Once the proper insulin dosage was found, Aycock said she could tell that L.B. was starting to feel better.

“Now he has a great quality of life,” Aycock said.

The Aycocks administer L.B.’s injections twice daily. Aycock said it was not difficult to fit the injections into their daily routine. She said L.B. gets an insulin shot in the morning when they get up, and again 12 hours later.

“I can give him a shot by myself,” Aycock said. “But (Tony and I) both do it.”

Aycock said they use treats to reward L.B. before and after the quick stick, which is administered by pulling the scruff of his neck.

“It is definitely doable,” Aycock said.

But L.B’s medical condition is one Savant said he is seeing more often.

Savant said 50 to 100 of his patients are diabetic. He said the reason that dogs are surviving with diabetes is two fold.

“We have way better diagnostics and better pet owners,” Savant said. “The owners notice things about their pets in a way people didn’t in the past, and they try to understand (the illness) and are willing to treat them.”

Savant said the prognosis is not grim for dogs with diabetes.

“If we can get it under control, find right insulin and have a dedicated pet owner, the dog can live close to a normal life,” Savant said. “For people who are on a limited budget, we try to find affordable (insulin treatments).”

Dr. Susan Eddlestone, a veterinarian at the LSU School of Veterinary Medicine, said diabetes differs in dogs and cats.

Eddlestone said there are basically two types of diabetes — dogs typically have type 1 diabetes, which means they don’t make enough insulin. Cats typically develop type 2 diabetes, which makes them resistant to insulin.

“And cats and dogs pretty much have same symptoms — drinking lots of water and increased urination,” she said.

Little Buddy’s insulin is administered twice daily. Insulin can range in cost, but many owners of diabetic pets can find a price range that works for their budget.

Eddlestone said a healthy diet can prevent cats from developing diabetes.

“Cats have a type of diabetes that is similar to people, which is due to obesity,” Eddlestone said. “The best way to prevent it is keep them from gaining weight.”

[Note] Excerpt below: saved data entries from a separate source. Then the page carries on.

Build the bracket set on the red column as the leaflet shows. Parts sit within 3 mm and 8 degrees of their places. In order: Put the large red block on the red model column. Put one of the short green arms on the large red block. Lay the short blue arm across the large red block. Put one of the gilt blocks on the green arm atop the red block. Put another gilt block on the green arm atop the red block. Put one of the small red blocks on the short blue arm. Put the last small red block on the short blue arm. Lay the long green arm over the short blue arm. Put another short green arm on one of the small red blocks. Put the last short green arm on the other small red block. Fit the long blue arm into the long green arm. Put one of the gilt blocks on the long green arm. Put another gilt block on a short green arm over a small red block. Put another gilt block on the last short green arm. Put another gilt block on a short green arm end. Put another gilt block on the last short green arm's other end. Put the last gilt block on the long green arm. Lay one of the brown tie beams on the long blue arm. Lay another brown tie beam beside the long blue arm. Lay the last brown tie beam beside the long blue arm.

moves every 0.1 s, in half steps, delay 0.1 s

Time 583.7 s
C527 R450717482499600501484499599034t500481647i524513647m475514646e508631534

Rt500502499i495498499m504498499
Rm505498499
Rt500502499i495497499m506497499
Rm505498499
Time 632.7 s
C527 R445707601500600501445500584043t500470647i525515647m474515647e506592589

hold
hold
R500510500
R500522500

Eddlestone said to avoid feeding pets “people food” and to talk to a vet about what kind of pet food is best.

She said that some pet owners don’t want to face the responsibility of twice-daily injections, even though diabetes is a manageable condition.

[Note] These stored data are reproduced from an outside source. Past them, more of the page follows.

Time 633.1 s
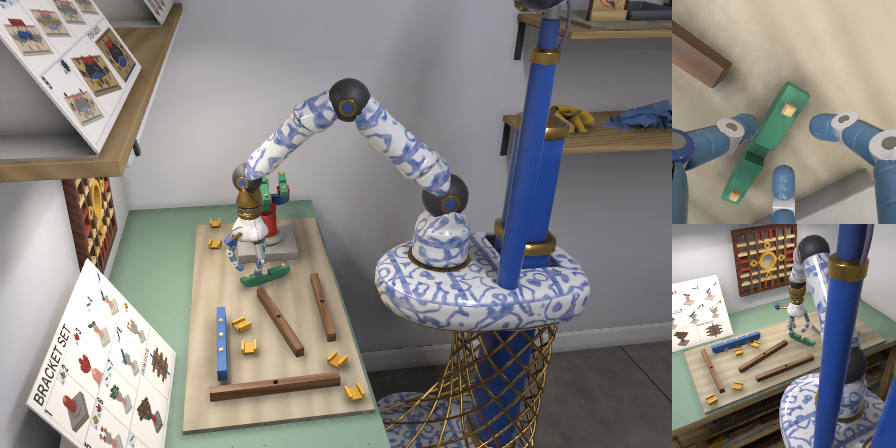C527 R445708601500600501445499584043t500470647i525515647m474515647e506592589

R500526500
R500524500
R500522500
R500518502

“A lot of people euthanize animals when they are diagnosed with diabetes,” Eddlestone said. “But managing their care is not as much work as it is for people. Some people are intimidated by the process, but it’s a tiny needle. Overall, of all diseases to get, this is a very manageable one.”

Eddlestone said the worst-case scenario for diabetic pets is a condition called diabetic ketoacidosis, which can lead to death.

Canines affected by diabetic ketoacidosis may experience lethargy, vomiting, diarrhea, dehydration, excessive thirst and bad breath.

Aycock said she could not imagine letting L.B. go just because of his diagnosis.

“I never considered that,” Aycock said. “I am an animal person.”

Aycock said her advice to pet owners who have received a diabetes diagnosis is to get informed.

“Talk with your vet, work with the insulin and see what happens,” Aycock said. “Don’t give up on your dog just because he is diabetic.”